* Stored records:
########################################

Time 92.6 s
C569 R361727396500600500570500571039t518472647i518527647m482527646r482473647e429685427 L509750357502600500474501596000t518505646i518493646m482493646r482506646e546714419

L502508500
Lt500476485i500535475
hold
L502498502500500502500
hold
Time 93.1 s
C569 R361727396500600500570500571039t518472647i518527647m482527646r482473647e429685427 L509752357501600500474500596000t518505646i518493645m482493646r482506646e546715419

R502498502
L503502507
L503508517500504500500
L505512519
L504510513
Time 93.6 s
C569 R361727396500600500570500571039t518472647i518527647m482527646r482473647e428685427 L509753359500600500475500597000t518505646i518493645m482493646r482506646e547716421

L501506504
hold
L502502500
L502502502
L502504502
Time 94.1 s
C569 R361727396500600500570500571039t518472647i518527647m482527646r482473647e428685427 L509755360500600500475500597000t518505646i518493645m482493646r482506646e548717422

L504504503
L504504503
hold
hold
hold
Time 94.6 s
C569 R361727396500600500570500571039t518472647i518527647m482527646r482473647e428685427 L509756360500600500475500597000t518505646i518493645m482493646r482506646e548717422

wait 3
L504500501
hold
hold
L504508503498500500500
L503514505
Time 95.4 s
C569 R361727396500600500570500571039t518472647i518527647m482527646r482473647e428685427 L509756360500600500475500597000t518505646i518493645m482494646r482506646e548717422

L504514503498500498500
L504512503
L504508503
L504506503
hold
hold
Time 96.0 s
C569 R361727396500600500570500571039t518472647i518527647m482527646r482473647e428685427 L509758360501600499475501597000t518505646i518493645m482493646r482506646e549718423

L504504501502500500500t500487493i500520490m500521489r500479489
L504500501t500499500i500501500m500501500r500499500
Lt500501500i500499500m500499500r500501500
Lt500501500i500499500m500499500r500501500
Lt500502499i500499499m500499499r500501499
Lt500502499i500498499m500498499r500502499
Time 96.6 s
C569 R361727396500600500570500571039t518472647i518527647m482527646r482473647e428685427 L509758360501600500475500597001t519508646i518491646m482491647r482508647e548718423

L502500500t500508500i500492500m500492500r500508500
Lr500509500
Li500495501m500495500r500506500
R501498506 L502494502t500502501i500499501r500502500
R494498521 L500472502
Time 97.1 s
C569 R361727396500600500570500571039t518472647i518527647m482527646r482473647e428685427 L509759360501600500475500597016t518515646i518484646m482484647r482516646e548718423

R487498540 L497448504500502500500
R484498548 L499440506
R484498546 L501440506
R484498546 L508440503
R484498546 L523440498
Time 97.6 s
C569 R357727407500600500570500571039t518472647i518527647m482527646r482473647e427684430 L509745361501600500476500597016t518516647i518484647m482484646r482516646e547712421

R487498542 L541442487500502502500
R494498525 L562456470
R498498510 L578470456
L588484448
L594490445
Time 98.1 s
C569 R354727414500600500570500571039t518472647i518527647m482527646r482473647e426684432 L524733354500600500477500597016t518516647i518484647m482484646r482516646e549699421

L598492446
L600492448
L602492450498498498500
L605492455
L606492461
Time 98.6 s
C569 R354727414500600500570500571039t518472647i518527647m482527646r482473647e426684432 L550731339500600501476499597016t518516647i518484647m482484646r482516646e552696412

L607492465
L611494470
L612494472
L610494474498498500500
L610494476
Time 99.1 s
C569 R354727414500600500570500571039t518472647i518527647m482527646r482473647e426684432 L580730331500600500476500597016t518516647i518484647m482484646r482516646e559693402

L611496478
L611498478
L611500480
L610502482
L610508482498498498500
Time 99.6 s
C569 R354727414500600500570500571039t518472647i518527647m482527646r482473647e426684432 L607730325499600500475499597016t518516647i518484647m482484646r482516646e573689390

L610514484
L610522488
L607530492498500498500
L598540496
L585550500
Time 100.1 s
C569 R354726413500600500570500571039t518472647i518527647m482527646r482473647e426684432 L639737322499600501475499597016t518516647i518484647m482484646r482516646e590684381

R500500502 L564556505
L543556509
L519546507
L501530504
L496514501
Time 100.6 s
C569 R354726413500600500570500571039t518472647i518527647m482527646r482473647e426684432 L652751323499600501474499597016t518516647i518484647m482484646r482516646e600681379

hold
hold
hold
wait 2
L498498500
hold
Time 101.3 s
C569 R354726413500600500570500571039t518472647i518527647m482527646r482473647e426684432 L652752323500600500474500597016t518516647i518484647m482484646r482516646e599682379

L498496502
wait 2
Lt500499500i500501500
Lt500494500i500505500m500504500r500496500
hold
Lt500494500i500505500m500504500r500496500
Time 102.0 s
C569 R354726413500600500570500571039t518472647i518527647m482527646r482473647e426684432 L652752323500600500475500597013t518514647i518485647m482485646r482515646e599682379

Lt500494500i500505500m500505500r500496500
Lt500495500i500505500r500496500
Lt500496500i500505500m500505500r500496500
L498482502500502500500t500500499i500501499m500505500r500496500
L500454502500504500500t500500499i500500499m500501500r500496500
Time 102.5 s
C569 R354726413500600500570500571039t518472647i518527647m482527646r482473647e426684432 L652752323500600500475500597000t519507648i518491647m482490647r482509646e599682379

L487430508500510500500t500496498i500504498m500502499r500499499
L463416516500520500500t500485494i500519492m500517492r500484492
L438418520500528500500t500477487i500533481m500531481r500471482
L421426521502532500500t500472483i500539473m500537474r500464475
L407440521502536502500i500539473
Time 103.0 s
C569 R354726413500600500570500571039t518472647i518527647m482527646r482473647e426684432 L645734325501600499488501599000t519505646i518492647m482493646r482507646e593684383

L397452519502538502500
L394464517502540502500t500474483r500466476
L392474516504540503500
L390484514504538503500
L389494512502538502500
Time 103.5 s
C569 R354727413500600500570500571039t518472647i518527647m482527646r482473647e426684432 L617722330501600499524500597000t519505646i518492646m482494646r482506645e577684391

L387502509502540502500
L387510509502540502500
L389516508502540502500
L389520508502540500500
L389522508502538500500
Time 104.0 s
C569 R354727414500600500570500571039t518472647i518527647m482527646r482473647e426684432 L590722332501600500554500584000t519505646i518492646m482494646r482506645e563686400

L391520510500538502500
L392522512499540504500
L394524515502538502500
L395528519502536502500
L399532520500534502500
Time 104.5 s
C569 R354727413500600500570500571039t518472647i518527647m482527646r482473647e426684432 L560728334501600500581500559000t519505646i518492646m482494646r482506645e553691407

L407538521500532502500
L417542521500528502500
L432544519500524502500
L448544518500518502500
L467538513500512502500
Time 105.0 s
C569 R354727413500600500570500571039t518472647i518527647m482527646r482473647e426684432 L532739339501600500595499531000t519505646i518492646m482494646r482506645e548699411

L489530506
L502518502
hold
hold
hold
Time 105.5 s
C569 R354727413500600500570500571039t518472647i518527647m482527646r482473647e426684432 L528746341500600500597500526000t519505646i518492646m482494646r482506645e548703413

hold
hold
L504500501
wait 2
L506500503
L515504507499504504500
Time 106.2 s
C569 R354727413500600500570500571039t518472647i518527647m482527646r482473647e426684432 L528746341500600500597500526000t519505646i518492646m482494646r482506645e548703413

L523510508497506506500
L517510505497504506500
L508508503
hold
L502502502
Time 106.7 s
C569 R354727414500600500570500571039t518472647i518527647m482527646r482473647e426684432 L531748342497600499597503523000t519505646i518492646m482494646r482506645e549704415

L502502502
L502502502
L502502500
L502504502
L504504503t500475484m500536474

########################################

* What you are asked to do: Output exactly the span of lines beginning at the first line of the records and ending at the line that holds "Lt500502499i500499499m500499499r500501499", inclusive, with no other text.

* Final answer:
Time 92.6 s
C569 R361727396500600500570500571039t518472647i518527647m482527646r482473647e429685427 L509750357502600500474501596000t518505646i518493646m482493646r482506646e546714419

L502508500
Lt500476485i500535475
hold
L502498502500500502500
hold
Time 93.1 s
C569 R361727396500600500570500571039t518472647i518527647m482527646r482473647e429685427 L509752357501600500474500596000t518505646i518493645m482493646r482506646e546715419

R502498502
L503502507
L503508517500504500500
L505512519
L504510513
Time 93.6 s
C569 R361727396500600500570500571039t518472647i518527647m482527646r482473647e428685427 L509753359500600500475500597000t518505646i518493645m482493646r482506646e547716421

L501506504
hold
L502502500
L502502502
L502504502
Time 94.1 s
C569 R361727396500600500570500571039t518472647i518527647m482527646r482473647e428685427 L509755360500600500475500597000t518505646i518493645m482493646r482506646e548717422

L504504503
L504504503
hold
hold
hold
Time 94.6 s
C569 R361727396500600500570500571039t518472647i518527647m482527646r482473647e428685427 L509756360500600500475500597000t518505646i518493645m482493646r482506646e548717422

wait 3
L504500501
hold
hold
L504508503498500500500
L503514505
Time 95.4 s
C569 R361727396500600500570500571039t518472647i518527647m482527646r482473647e428685427 L509756360500600500475500597000t518505646i518493645m482494646r482506646e548717422

L504514503498500498500
L504512503
L504508503
L504506503
hold
hold
Time 96.0 s
C569 R361727396500600500570500571039t518472647i518527647m482527646r482473647e428685427 L509758360501600499475501597000t518505646i518493645m482493646r482506646e549718423

L504504501502500500500t500487493i500520490m500521489r500479489
L504500501t500499500i500501500m500501500r500499500
Lt500501500i500499500m500499500r500501500
Lt500501500i500499500m500499500r500501500
Lt500502499i500499499m500499499r500501499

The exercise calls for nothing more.